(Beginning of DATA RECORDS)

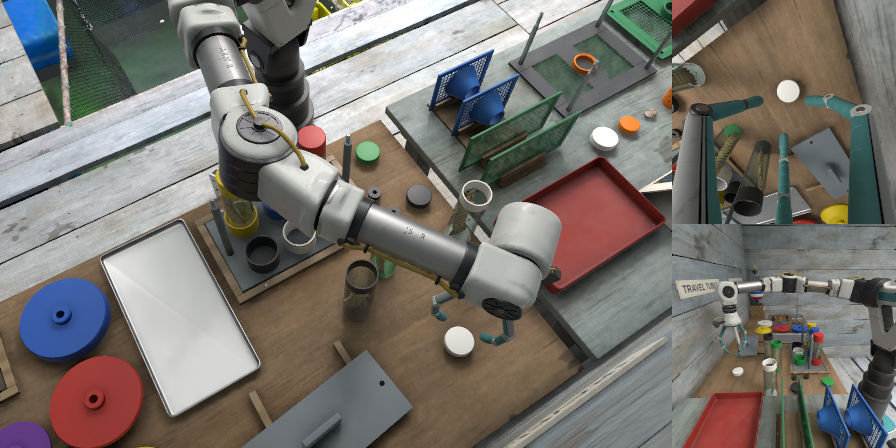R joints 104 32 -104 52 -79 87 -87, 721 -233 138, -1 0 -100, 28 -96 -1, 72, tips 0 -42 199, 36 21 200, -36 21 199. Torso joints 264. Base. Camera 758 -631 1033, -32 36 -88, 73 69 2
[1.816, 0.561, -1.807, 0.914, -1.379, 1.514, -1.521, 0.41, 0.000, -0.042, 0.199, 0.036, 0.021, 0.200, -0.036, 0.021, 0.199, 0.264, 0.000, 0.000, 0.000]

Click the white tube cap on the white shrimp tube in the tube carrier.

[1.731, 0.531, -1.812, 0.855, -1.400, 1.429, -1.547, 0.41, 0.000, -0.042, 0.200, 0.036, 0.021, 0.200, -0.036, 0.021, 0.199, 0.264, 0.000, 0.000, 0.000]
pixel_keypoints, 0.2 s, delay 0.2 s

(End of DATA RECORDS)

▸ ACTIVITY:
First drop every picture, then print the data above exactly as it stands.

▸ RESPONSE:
R joints 104 32 -104 52 -79 87 -87, 721 -233 138, -1 0 -100, 28 -96 -1, 72, tips 0 -42 199, 36 21 200, -36 21 199. Torso joints 264. Base. Camera 758 -631 1033, -32 36 -88, 73 69 2
[1.816, 0.561, -1.807, 0.914, -1.379, 1.514, -1.521, 0.41, 0.000, -0.042, 0.199, 0.036, 0.021, 0.200, -0.036, 0.021, 0.199, 0.264, 0.000, 0.000, 0.000]

Click the white tube cap on the white shrimp tube in the tube carrier.

[1.731, 0.531, -1.812, 0.855, -1.400, 1.429, -1.547, 0.41, 0.000, -0.042, 0.200, 0.036, 0.021, 0.200, -0.036, 0.021, 0.199, 0.264, 0.000, 0.000, 0.000]
pixel_keypoints, 0.2 s, delay 0.2 s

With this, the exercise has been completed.